I am pleased to announce our next Technical Workshop which will take place on Thursday, August 10 at 12PM. Dr. Vaibhav P. Pai of Tufts University will give a talk on his work regarding organ patterning. Pizza will be served.
Dr. Pai is a research associate at Tufts University in the Center for Regenerative and Developmental Biology. He completed his PhD at the University of Cincinnati in the Systems Biology and Physiology Program. His current work focuses on studying endogenous bioelectrical signals as patterning information conduits during embryogenesis.

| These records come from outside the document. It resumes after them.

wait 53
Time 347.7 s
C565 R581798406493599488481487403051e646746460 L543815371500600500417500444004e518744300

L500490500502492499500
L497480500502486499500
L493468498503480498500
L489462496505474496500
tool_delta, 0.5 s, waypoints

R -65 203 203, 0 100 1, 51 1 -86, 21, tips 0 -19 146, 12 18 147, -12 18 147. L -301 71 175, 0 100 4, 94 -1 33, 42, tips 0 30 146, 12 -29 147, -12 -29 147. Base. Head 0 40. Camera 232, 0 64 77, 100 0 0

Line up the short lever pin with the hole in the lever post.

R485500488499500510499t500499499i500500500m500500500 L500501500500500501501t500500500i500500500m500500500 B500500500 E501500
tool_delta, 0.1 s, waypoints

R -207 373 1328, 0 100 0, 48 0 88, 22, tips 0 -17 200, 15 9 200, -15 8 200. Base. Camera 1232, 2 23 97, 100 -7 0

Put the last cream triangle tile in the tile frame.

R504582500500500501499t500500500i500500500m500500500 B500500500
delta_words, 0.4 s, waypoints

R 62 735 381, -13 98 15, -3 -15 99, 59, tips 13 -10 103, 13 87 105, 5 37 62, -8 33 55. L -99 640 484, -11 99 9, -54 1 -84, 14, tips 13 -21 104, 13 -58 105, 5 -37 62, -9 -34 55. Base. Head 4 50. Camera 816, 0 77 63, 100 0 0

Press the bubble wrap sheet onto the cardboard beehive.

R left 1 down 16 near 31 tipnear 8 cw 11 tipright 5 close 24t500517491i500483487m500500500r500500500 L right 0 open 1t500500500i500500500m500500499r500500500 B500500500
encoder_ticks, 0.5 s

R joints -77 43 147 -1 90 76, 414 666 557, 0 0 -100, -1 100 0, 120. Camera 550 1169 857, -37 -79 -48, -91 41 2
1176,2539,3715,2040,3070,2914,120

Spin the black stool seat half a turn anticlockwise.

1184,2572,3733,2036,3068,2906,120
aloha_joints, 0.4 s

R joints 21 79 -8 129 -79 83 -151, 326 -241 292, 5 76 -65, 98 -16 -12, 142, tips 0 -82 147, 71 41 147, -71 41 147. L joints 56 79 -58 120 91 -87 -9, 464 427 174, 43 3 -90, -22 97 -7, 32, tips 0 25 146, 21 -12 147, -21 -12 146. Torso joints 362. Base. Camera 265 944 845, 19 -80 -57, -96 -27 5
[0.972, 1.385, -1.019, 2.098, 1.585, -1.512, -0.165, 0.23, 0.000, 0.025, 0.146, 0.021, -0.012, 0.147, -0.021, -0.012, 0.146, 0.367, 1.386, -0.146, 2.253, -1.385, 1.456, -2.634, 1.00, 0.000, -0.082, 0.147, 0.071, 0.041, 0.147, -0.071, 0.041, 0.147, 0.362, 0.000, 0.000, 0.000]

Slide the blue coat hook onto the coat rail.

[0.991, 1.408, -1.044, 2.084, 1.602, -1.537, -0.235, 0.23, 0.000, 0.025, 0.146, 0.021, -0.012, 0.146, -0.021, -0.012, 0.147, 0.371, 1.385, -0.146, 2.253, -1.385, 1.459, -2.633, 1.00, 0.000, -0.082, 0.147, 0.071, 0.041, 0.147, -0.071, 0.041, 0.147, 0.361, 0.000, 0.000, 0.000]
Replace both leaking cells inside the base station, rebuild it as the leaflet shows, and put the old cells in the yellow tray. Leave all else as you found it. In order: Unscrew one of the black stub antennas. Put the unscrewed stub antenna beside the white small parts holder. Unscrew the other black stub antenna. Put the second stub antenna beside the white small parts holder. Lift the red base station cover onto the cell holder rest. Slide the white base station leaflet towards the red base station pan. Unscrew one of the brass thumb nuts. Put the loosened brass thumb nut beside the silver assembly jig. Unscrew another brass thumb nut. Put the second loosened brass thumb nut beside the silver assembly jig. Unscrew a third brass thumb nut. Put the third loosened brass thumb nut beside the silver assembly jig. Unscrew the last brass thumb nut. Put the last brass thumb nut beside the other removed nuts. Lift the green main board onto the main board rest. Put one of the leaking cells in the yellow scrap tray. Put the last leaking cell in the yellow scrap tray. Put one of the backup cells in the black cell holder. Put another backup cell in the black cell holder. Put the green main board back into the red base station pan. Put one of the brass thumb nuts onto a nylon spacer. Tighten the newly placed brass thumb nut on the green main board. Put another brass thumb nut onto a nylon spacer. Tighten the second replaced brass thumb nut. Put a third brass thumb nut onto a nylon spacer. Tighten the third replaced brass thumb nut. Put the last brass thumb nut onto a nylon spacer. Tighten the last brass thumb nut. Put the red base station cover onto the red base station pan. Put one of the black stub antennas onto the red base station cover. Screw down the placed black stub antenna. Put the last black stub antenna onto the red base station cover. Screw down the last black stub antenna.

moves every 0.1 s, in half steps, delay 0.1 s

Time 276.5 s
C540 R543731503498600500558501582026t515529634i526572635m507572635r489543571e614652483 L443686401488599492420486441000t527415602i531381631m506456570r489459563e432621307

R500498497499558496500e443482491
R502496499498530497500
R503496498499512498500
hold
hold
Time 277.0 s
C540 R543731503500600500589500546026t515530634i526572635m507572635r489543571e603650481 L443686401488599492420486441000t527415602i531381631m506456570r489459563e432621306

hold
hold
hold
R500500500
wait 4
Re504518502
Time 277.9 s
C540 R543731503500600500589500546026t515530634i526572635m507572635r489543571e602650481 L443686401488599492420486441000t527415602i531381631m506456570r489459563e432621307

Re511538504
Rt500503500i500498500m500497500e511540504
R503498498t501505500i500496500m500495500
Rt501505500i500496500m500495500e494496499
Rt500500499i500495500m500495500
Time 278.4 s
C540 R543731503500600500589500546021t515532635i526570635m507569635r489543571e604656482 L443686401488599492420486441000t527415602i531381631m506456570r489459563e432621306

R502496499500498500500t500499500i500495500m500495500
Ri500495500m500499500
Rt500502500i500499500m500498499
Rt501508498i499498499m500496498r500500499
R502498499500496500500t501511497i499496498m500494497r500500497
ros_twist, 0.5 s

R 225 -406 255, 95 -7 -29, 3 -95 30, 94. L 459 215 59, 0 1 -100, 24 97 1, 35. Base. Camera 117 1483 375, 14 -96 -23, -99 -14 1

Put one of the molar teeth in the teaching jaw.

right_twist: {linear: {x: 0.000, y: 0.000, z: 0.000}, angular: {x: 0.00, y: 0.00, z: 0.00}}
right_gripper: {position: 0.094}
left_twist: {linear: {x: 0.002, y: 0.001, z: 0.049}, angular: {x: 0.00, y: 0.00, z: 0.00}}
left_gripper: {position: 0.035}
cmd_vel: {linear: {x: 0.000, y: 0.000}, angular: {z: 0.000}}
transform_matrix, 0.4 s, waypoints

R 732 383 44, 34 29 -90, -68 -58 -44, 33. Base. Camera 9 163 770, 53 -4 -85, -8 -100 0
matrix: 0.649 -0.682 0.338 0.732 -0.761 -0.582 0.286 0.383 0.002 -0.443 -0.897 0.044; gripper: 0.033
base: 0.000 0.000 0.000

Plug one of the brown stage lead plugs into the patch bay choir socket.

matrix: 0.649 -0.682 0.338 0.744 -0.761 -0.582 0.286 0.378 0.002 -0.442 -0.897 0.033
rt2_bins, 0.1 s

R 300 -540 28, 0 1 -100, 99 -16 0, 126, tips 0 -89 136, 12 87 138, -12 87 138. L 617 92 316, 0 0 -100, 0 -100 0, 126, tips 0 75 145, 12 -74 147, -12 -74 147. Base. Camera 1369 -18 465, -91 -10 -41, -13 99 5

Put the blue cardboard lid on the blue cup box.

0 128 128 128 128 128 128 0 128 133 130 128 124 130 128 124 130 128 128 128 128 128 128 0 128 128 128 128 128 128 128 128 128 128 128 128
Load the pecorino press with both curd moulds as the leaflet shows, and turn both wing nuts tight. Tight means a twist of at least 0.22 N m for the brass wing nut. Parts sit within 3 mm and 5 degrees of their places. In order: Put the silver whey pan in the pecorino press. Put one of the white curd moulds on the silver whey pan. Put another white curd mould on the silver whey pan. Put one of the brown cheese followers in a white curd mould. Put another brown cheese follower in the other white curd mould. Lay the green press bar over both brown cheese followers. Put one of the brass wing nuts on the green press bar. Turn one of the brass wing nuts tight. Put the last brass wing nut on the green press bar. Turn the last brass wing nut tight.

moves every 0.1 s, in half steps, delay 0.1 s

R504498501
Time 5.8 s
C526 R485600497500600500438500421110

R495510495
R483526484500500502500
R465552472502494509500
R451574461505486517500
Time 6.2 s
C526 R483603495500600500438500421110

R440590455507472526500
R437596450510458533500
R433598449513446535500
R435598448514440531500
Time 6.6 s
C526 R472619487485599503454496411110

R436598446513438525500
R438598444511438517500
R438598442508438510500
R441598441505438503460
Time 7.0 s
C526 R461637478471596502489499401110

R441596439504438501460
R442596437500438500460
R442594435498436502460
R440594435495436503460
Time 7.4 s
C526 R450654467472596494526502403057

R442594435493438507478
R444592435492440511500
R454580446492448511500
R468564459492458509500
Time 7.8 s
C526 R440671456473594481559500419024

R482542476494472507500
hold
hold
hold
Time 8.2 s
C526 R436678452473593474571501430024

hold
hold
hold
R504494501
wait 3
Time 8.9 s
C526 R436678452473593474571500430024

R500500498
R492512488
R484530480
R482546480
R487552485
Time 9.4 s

Title: Endogenous Bioelectrical Controls of Organ Patterning: Opportunities for Synthetic Bioengineering
Abstract: Biophysical forces play important roles throughout embryogenesis, but the roles of spatial differences in cellular resting potentials during large-scale brain morphogenesis remain unknown. We implicate endogenous bioelectricity as an instructive factor during
brain patterning in Xenopus laevis. Early frog embryos exhibit a characteristic hyperpolarization of cells lining the neural tube; disruption of this spatial gradient of the transmembrane potential (Vmem) diminishes or eliminates the expression of early brain markers, and causes anatomical mispatterning of the brain, including absent or malformed regions. This effect is mediated by voltage-gated calcium signaling and gap-junctional communication. In addition to cell-autonomous effects, we found that hyperpolarization of transmembrane potential (Vmem) in ventral cells outside the brain induces upregulation of neural cell proliferation at long range. Misexpression of the constitutively active form of Notch, a suppressor of neural induction, impairs the normal hyperpolarization pattern and neural patterning; forced hyperpolarization by misexpression of specific ion channels rescues brain defects induced by activated Notch signaling. Strikingly, hyperpolarizing posterior or ventral cells induces the production of ectopic neural tissue considerably outside the neural field. The hyperpolarization signal also synergizes with canonical reprogramming factors (POU and HB4), directing undifferentiated cells toward neural fate in vivo. These data identify a new functional role for bioelectric signaling in brain patterning, reveal interactions between Vmem and key biochemical pathways (Notch and Ca2+ signaling) as the molecular mechanism by which spatial differences of Vmem regulate organogenesis of the vertebrate brain, and suggest voltage modulation as a tractable strategy for intervention in certain classes of birth defects and for synthetic bioengineering.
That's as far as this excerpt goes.